Aranmanai 2 is set in a temple town. A group of sinister men unleash an evil power when the temple’s deity goes into his yearly hibernation. The evil spirit goes straight to the Aranmanai (mansion), and attacks the head of the family. Murdering him would have made the ghost’s plans easier. But, the ghost leaves the old man in coma, and cools its heels. It stands behind (and over) people and spooks them, casts creepy shadows on the mansion’s walls aimlessly, and roams around the house at night. In one scene, when two comedians (Soori and his accomplice) try to trick the ghost, she plays along. Because Aranmanai’s evil spirit is someone who prefers brainless fun over matter. Nor is this ghost particularly smart. When she needs to quickly get somewhere, she takes a van.
*****
Sundar C’s Aranmanai 2 repeats what its prequel Aranmanai did – make the horror genre a laughing stock. Thanks to the presence of stars like Siddharth, Trisha and Hansika, the film might pass as halfway decent. But, from the ghostly antics to the costumes of the lead pair, everything in the film is silly. Every five minutes, Soori, Kovai Sarala and Mano Bala show up to mouth poor jokes and make funny faces. But what really cracks up the audience are the film’s dialogues, visual effects, and the storyline.

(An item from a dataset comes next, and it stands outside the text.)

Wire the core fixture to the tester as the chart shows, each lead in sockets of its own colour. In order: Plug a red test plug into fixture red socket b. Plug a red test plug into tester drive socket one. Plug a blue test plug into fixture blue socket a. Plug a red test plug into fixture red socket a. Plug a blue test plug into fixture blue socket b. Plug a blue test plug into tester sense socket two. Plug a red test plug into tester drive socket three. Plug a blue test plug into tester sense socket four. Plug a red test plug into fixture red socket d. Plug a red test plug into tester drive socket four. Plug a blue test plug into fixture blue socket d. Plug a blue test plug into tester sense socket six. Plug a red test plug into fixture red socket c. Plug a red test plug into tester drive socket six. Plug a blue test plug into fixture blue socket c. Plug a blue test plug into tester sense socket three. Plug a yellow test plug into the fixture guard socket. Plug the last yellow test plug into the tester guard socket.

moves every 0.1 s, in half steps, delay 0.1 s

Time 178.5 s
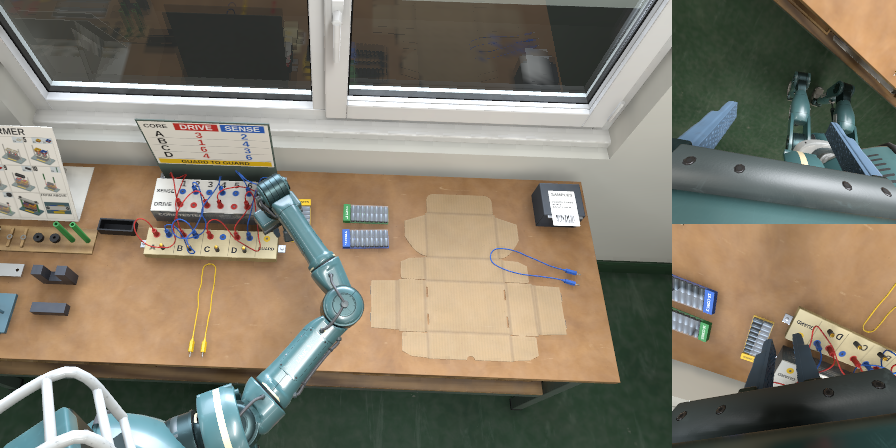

All three female leads, Trisha, Hansika and Poonam Bajwa, appear in skimpy clothes and chiffon sarees, providing ample skin-show. In one scene, Poonam Bajwa asks Soori to read her palm. The camera is placed behind her, its gaze fixed on her bare belly. This is a film that indulges in voyeurism, even in everyday situations.
*****
The story goes: a pregnant woman and her husband are brutally murdered by her family. The woman, who was too weak to fight her oppressors when she was alive, comes back as a vengeful spirit and haunts the mansion which used to be her home. The basic premise sounds reasonable. A (dead) woman rising against injustice. But Aranmanai 2 prefers to be an unintentional horror-comedy, an arbitrary show of ghosts, priests and bad VFX.
Recommended
In 2005, director P Vasu had remade the classic Malayalam pycho-horror-thriller, Manichathrathazhu, in Tamil as Chandramukhi. That remake failed the essence of the original film. Manichathrathazhu had a complex script exploring feminist themes and mental disorder, in the backdrop of an ancestral mansion in a sleepy village. Chandramukhi, in contrast, was a circus of tacky costumes, bad visual effects, and poor performances. The Aranmanai franchise, in every way, resembles these films. Sundar C, like P Vasu, has the money and means to make a regular Kollywood pot-boiler, and displays neither the will nor the imagination to make anything more intelligent than that.
At a time when a younger generation of film makers in Kollywood are coming up with well-made horror films like Maya, Pisaasu and Demonte Colony, Aranmanai 2 looks like a grinch in a hip Bengaluru pub. Out of place and awkward.